If the diagnosis of concomitant motoneuron disease and multiple sclerosis is correct, did this coincidence result from mere chance association, or might common factors underlie the occurrence of both diseases in this patient? Animal models indicate that both motoneuron disease and demyelinating disease can potentially result from the same inciting cause; some Theiler's murine encephalomyelitis virus variants (e.g., Lipton, 1975) as well as transgenic overexpression of the cytokine interleukin-3 (IL-3; Chavany et al., 1998) are reported to produce both phenotypes. The coexistence of motoneuron disease and multiple sclerosis, while extremely uncommon (~0.1% of patients diagnosed with motoneuron disease at the Baylor MDA/ALS Center; Haverkamp et al., 1995), may be higher than that expected by chance occurrence in the population. However, a referral bias has not been ruled out as an explanation for this observation.
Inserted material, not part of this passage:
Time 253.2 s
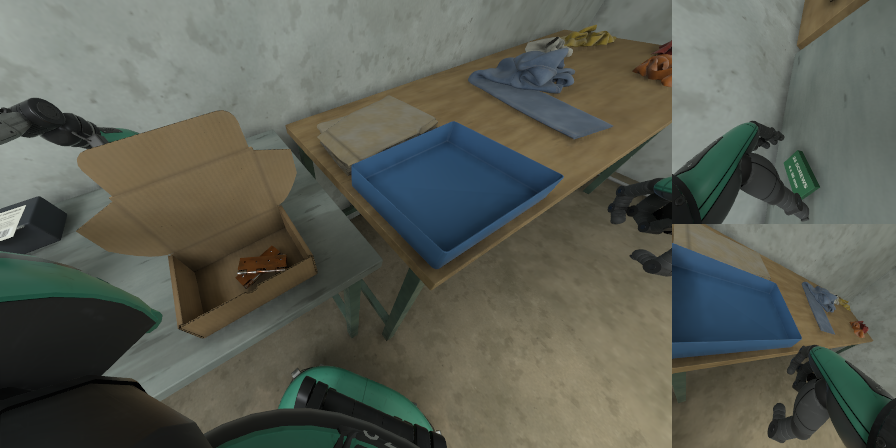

In summary, this case illustrates the need for careful and thorough examination of patients presenting with neurologic dysfunction, with particular attention to features atypical for the initially suspected diagnosis. Electromyography is not performed routinely in the evaluation of suspected multiple sclerosis, and neither is lumbar puncture performed routinely at most centers in the evaluation of suspected motoneuron disease; thus careful clinical evaluation is absolutely necessary if concomitant disease is not to be overlooked. Over 80% of responders to this case, as of this writing, identified motoneuron disease or multiple sclerosis as likely diagnoses; however, only 12% of responders suggested the coexistence of both disorders.

This case also calls attention to the reality that even at the end of the millenium, both motoneuron disease (amyotrophic lateral sclerosis) and multiple sclerosis are clinically diagnosed as syndromes (identification of characteristic features, and exclusion of alternative causes), rather than by measuring biological markers unique to these diseases. Thus, without postmortem confirmation, diagnostic certainty for research purposes can generally be classified as no higher than "probable" whenever syndromes with potentially overlapping diagnostic criteria are believed to coexist in the same patient.

Shortly after her initial diagnostic evaluation, the patient was readmitted for percutaneous gastrostomy placement to manage her progressive dysphagia. She remains ambulatory with assistance, although her limb weakness has also progressed. Discussions regarding further management, including the possibility of empiric immunotherapy, are ongoing at this time.